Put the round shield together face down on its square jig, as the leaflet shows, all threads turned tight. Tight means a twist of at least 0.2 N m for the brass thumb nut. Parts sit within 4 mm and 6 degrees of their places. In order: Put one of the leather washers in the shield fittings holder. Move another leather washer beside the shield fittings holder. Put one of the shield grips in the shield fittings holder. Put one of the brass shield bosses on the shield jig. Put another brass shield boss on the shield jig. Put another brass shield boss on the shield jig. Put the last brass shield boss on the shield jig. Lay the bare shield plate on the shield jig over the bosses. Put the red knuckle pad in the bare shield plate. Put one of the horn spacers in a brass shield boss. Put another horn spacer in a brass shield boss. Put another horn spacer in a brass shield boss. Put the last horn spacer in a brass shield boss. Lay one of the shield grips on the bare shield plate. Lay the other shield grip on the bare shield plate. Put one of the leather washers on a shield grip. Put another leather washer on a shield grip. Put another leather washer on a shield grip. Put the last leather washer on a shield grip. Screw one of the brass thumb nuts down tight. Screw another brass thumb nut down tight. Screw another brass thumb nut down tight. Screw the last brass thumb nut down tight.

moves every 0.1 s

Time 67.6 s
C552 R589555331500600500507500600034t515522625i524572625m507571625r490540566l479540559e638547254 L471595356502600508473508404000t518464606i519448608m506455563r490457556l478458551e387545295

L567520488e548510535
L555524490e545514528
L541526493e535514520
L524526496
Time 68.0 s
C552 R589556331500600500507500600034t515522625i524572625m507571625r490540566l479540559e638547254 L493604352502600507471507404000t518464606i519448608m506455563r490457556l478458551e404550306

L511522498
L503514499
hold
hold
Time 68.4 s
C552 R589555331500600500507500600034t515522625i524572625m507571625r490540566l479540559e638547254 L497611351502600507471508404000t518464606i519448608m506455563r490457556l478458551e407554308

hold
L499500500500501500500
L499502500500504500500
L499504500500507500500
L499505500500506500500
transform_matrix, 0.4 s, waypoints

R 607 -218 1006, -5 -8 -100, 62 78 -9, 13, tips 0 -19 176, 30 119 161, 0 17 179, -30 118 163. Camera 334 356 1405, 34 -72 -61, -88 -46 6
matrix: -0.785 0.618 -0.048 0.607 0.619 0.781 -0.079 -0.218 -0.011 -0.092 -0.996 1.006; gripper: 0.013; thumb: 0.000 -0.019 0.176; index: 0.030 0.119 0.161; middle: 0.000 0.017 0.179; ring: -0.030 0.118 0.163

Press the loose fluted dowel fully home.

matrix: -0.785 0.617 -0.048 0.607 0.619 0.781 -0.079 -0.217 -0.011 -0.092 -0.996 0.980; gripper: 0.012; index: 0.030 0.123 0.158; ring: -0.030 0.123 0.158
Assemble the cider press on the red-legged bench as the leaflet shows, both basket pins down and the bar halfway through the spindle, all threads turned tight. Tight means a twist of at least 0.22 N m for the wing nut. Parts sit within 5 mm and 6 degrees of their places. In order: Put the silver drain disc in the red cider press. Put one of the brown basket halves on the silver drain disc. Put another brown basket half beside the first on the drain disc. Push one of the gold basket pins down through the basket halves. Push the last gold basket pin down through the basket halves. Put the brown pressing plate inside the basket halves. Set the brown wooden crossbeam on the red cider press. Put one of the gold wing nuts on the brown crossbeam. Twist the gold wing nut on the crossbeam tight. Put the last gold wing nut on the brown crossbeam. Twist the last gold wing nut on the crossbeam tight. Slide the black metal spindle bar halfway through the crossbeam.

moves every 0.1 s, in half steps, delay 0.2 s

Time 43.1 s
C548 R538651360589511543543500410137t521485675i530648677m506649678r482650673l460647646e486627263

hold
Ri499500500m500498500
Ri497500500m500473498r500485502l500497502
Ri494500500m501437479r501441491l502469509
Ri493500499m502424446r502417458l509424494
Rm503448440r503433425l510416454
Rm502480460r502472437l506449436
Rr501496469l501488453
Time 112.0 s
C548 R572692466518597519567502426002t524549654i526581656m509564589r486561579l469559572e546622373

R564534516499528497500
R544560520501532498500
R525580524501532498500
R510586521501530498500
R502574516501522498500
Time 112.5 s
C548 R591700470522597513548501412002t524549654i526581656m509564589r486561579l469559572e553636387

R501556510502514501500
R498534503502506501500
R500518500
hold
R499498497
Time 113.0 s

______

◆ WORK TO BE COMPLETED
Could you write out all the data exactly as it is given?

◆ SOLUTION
Put the round shield together face down on its square jig, as the leaflet shows, all threads turned tight. Tight means a twist of at least 0.2 N m for the brass thumb nut. Parts sit within 4 mm and 6 degrees of their places. In order: Put one of the leather washers in the shield fittings holder. Move another leather washer beside the shield fittings holder. Put one of the shield grips in the shield fittings holder. Put one of the brass shield bosses on the shield jig. Put another brass shield boss on the shield jig. Put another brass shield boss on the shield jig. Put the last brass shield boss on the shield jig. Lay the bare shield plate on the shield jig over the bosses. Put the red knuckle pad in the bare shield plate. Put one of the horn spacers in a brass shield boss. Put another horn spacer in a brass shield boss. Put another horn spacer in a brass shield boss. Put the last horn spacer in a brass shield boss. Lay one of the shield grips on the bare shield plate. Lay the other shield grip on the bare shield plate. Put one of the leather washers on a shield grip. Put another leather washer on a shield grip. Put another leather washer on a shield grip. Put the last leather washer on a shield grip. Screw one of the brass thumb nuts down tight. Screw another brass thumb nut down tight. Screw another brass thumb nut down tight. Screw the last brass thumb nut down tight.

moves every 0.1 s

Time 67.6 s
C552 R589555331500600500507500600034t515522625i524572625m507571625r490540566l479540559e638547254 L471595356502600508473508404000t518464606i519448608m506455563r490457556l478458551e387545295

L567520488e548510535
L555524490e545514528
L541526493e535514520
L524526496
Time 68.0 s
C552 R589556331500600500507500600034t515522625i524572625m507571625r490540566l479540559e638547254 L493604352502600507471507404000t518464606i519448608m506455563r490457556l478458551e404550306

L511522498
L503514499
hold
hold
Time 68.4 s
C552 R589555331500600500507500600034t515522625i524572625m507571625r490540566l479540559e638547254 L497611351502600507471508404000t518464606i519448608m506455563r490457556l478458551e407554308

hold
L499500500500501500500
L499502500500504500500
L499504500500507500500
L499505500500506500500
transform_matrix, 0.4 s, waypoints

R 607 -218 1006, -5 -8 -100, 62 78 -9, 13, tips 0 -19 176, 30 119 161, 0 17 179, -30 118 163. Camera 334 356 1405, 34 -72 -61, -88 -46 6
matrix: -0.785 0.618 -0.048 0.607 0.619 0.781 -0.079 -0.218 -0.011 -0.092 -0.996 1.006; gripper: 0.013; thumb: 0.000 -0.019 0.176; index: 0.030 0.119 0.161; middle: 0.000 0.017 0.179; ring: -0.030 0.118 0.163

Press the loose fluted dowel fully home.

matrix: -0.785 0.617 -0.048 0.607 0.619 0.781 -0.079 -0.217 -0.011 -0.092 -0.996 0.980; gripper: 0.012; index: 0.030 0.123 0.158; ring: -0.030 0.123 0.158
Assemble the cider press on the red-legged bench as the leaflet shows, both basket pins down and the bar halfway through the spindle, all threads turned tight. Tight means a twist of at least 0.22 N m for the wing nut. Parts sit within 5 mm and 6 degrees of their places. In order: Put the silver drain disc in the red cider press. Put one of the brown basket halves on the silver drain disc. Put another brown basket half beside the first on the drain disc. Push one of the gold basket pins down through the basket halves. Push the last gold basket pin down through the basket halves. Put the brown pressing plate inside the basket halves. Set the brown wooden crossbeam on the red cider press. Put one of the gold wing nuts on the brown crossbeam. Twist the gold wing nut on the crossbeam tight. Put the last gold wing nut on the brown crossbeam. Twist the last gold wing nut on the crossbeam tight. Slide the black metal spindle bar halfway through the crossbeam.

moves every 0.1 s, in half steps, delay 0.2 s

Time 43.1 s
C548 R538651360589511543543500410137t521485675i530648677m506649678r482650673l460647646e486627263

hold
Ri499500500m500498500
Ri497500500m500473498r500485502l500497502
Ri494500500m501437479r501441491l502469509
Ri493500499m502424446r502417458l509424494
Rm503448440r503433425l510416454
Rm502480460r502472437l506449436
Rr501496469l501488453
Time 112.0 s
C548 R572692466518597519567502426002t524549654i526581656m509564589r486561579l469559572e546622373

R564534516499528497500
R544560520501532498500
R525580524501532498500
R510586521501530498500
R502574516501522498500
Time 112.5 s
C548 R591700470522597513548501412002t524549654i526581656m509564589r486561579l469559572e553636387

R501556510502514501500
R498534503502506501500
R500518500
hold
R499498497
Time 113.0 s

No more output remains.